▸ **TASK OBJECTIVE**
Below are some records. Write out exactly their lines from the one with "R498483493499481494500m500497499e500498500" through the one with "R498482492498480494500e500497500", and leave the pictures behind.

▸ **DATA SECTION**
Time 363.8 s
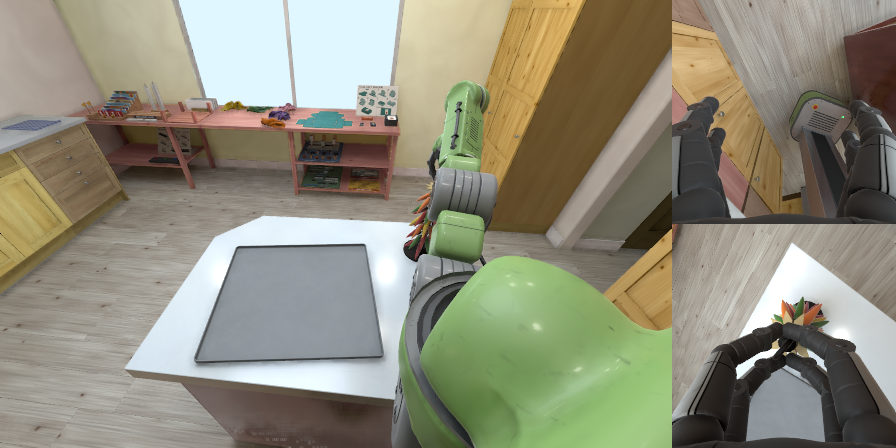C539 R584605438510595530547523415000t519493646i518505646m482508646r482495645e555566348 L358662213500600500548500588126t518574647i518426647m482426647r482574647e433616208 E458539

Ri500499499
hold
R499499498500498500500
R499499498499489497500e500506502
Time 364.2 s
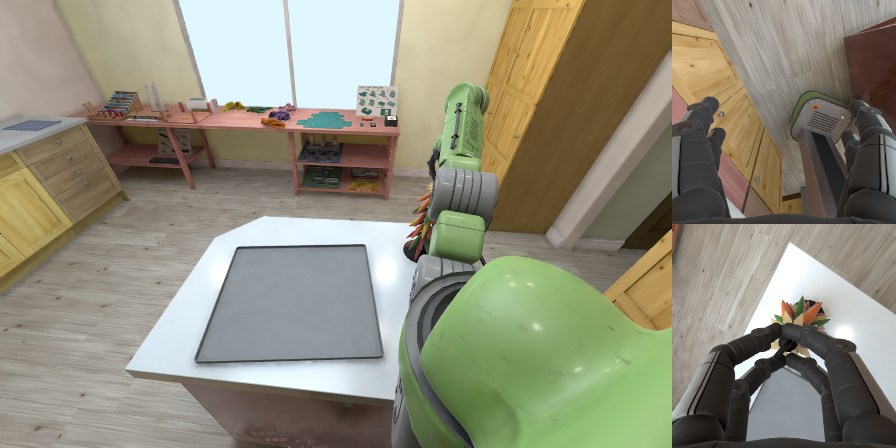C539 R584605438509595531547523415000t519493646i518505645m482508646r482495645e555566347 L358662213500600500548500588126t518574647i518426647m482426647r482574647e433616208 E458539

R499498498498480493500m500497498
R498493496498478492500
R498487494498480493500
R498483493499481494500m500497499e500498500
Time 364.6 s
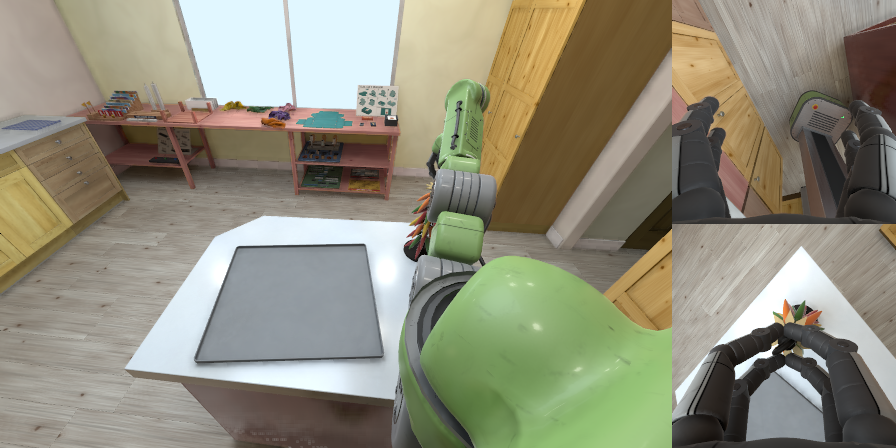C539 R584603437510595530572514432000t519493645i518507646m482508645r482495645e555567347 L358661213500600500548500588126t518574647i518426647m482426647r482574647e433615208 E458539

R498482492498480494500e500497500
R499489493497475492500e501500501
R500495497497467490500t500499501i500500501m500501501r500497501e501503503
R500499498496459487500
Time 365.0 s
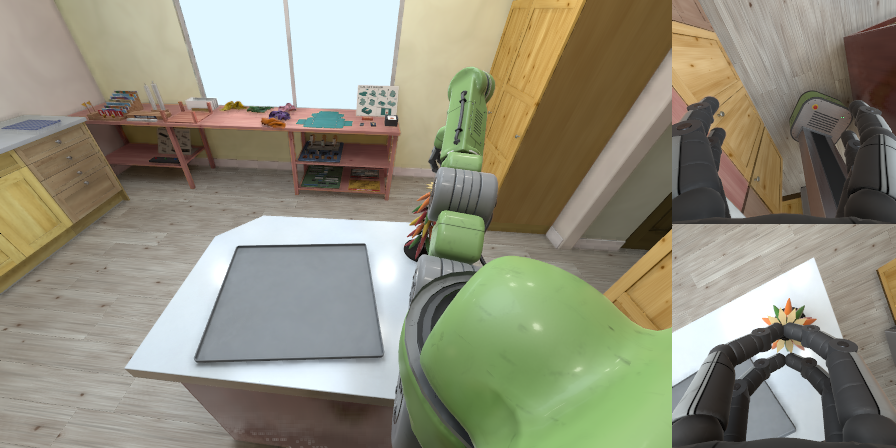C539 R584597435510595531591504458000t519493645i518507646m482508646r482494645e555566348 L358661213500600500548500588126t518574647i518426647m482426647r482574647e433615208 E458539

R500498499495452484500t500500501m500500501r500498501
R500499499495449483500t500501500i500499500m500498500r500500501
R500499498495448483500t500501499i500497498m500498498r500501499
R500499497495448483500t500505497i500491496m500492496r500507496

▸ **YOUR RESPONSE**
R498483493499481494500m500497499e500498500
Time 364.6 s
C539 R584603437510595530572514432000t519493645i518507646m482508645r482495645e555567347 L358661213500600500548500588126t518574647i518426647m482426647r482574647e433615208 E458539

R498482492498480494500e500497500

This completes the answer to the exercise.